Изменить стиль страницы

Гепзиба не обладала кулинарными талантами и, по правде сказать, усугубила свою природную худобу, часто предпочитая остаться без обеда, чем управляться с вертелом или наблюдать за кипящим горшком. Поэтому рвение, какое она обнаружила теперь к кухонным подвигам, казалось воистину героическим. Было весьма трогательно смотреть на то, как она разгребала свежие уголья и жарила макрель. Обыкновенно бледные, ее щеки теперь разгорелись от огня и суеты, и она наблюдала за рыбой с такой нежной заботой и вниманием, как будто — не беремся найти лучшего сравнения, — собственное сердце ее лежало на сковороде, а ее счастье зависело от того, хорошо или нет зажарится эта рыба.

В домашней жизни выдается не много моментов приятнее хорошего завтрака. Мы садимся за стол со свежими силами и мыслями. Так и старинный столик Гепзибы, покрытый роскошной скатертью, достоин был являться центром самого веселого кружка.

Фиби отправилась в сад, собрала красивый букет роз и поставила его в небольшую стеклянную кружку, которая давно потеряла свою ручку и потому могла заменять собой вазу.

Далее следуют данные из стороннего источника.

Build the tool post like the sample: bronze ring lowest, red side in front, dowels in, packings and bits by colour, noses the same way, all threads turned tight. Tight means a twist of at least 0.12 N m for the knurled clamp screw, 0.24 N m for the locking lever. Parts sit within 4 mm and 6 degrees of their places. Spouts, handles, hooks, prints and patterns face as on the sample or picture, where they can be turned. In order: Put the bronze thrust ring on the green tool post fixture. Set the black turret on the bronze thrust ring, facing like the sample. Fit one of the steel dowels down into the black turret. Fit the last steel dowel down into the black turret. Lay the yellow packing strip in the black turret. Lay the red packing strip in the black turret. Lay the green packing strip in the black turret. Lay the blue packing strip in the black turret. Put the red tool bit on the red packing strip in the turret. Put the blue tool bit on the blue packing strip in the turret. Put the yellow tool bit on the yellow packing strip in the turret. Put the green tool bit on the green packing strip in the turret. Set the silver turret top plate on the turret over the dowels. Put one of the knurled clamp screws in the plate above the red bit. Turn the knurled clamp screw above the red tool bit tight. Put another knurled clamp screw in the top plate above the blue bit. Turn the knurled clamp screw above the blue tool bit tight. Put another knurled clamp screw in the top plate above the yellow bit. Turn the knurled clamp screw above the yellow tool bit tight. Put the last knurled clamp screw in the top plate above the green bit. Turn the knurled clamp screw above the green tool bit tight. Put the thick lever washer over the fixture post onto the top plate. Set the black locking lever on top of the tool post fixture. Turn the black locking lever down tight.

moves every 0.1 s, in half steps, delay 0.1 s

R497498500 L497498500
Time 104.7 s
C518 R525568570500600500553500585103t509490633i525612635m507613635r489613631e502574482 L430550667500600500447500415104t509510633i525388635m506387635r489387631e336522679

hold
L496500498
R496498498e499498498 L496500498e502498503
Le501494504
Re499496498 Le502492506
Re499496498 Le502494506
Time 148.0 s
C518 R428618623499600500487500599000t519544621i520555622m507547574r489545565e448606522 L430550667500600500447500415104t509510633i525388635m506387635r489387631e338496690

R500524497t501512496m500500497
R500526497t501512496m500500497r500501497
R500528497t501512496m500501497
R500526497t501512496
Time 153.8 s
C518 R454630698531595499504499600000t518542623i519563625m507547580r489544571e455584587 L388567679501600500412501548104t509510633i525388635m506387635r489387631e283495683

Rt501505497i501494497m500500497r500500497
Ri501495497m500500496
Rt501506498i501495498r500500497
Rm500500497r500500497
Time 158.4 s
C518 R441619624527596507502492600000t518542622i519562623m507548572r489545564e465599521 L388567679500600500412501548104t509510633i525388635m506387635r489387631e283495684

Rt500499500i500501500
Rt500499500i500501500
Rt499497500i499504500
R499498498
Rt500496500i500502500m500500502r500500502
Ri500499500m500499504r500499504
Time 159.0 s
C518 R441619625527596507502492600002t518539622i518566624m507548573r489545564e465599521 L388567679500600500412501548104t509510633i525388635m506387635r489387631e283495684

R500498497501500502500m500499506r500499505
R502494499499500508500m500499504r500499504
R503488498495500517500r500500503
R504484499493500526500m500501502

Утреннее солнце, столь же свежее и улыбающееся, как и то, лучи которого проникали в цветущее жилище первых людей, пробиваясь сквозь ветви груши, освещало стол, на котором было приготовлено три прибора: один для Гепзибы, другой для Фиби… но для кого же третий?

Гепзиба, бросив последний хозяйственный взгляд на стол, взяла Фиби за руку. Она вспомнила, как сурова и раздражительна была во время приготовления этого таинственного завтрака, и решила, по-видимому, искупить свою вину.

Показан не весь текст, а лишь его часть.